A Auto Bomba Tanque Salvamento (ABTS) é um caminhão adaptado para atender as funções de bombeiro em incêndios urbanos e salvamentos. As versões mais modernas da corporação contam com 360 cavalos de potência e apresentam distância entre-eixos reduzida, menor balanço traseiro e maior ângulo de saída para conferir versatilidade em ruas estreitas. Além de carregar 5 mil litros de água, a presença de um tanque extra de Líquido Gerador de Espuma (LGE) permite o combate imediato envolvendo líquidos inflamáveis.

Já a carreta Auto Jamanta (AJ) é o maior veículo de armazenamento de água do CBMMG para garantir o suprimento adequado em grandes incêndios. Com a capacidade de 25 mil litros de água e mais de 20 metros de comprimento, a carreta exige a categoria E da Carteira Nacional de Habilitação. A dirigibilidade ainda é afetada substancialmente pelo movimento da água no tanque reservatório, gerando ainda mais dificuldade aos deslocamentos de emergência.

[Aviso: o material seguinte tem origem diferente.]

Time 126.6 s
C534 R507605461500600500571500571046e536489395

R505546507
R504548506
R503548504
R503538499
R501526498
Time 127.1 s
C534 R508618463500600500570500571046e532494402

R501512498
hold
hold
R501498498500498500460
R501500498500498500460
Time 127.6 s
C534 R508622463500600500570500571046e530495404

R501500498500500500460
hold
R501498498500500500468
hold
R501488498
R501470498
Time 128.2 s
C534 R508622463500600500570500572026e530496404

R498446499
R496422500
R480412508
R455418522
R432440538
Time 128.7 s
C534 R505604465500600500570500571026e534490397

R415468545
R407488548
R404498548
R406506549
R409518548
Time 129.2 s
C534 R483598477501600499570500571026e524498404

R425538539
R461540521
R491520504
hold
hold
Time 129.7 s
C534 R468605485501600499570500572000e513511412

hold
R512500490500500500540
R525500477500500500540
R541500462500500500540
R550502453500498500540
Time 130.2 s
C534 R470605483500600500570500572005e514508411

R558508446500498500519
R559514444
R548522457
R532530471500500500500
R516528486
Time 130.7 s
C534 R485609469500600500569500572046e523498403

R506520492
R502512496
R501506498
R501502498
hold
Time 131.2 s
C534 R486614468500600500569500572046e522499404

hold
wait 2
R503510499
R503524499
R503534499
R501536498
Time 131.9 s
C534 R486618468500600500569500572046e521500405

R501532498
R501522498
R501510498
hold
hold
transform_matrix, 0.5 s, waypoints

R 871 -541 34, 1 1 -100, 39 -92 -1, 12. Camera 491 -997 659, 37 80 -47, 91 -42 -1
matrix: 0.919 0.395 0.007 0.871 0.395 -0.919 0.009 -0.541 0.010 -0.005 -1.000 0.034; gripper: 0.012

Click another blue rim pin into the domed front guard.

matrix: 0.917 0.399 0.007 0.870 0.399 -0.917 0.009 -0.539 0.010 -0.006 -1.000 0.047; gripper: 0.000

Conheça o perfil das mulheres que conduzem viaturas pesadas no CBMMG:

Soldado Karla Silva Mota

A soldado Karla Silva Mota tem 32 anos, é casada com um militar do Corpo de Bombeiros e tem um filho de três anos. Ela ingressou na corporação em 2017 e, recentemente, foi aprovada no Curso de Formação de Sargentos (CFS).

Já o amor pela condução da Auto Bomba, viatura que pode pesar até 16 mil quilos e é especializada em combate a incêndio, começou logo após se formar como soldado, momento em que a adrenalina e a responsabilidade de pilotar um veículo de emergência foram a fagulha para que ela tomasse gosto pela direção e por desafiar o improvável.

Sargento Lívia Christina de Faria

Lívia Christina de Faria tem 41 anos, é casada, tem dois filhos, de 16 e 19 anos, e ingressou na corporação em 2002. Apaixonada por veículos grandes, quando começou o Curso de Sargentos, em 2016, já era habilitada na categoria “D”, quando iniciou sua trajetória como motorista de viatura pesada.

Anos mais tarde, em 2019, ela teve a oportunidade de trocar para a categoria “E”, e seguiu se aprimorando e adquirindo experiência no volante dos veículos pesados. Atualmente, ela é uma das poucas motoristas que dirigem a Auto Jamanta, viatura articulada, com mais de 20 metros de comprimento, que transporta uma reserva de 25 mil litros de água para combate a incêndio.

Soldado Paula Renata de Jesus

A soldado de 2ª classe Paula Renata de Jesus tem 30 anos e ingressou no Corpo de Bombeiros em outubro do ano passado, após uma bela demonstração de persistência por ter tentado concurso por quase dez anos seguidos. Durante o processo ficou algumas vezes como excedente e, aos trinta anos, no limite da idade para ingresso na corporação, ela conseguiu ser aprovada.

Embora tenha começado a vida militar há pouco tempo, ela já sonha com o dia em que poderá dirigir as famosas viaturas do Corpo de Bombeiros.

* Com informações da Agência Minas e do Corpo de Bombeiros Militar de Minas Gerais.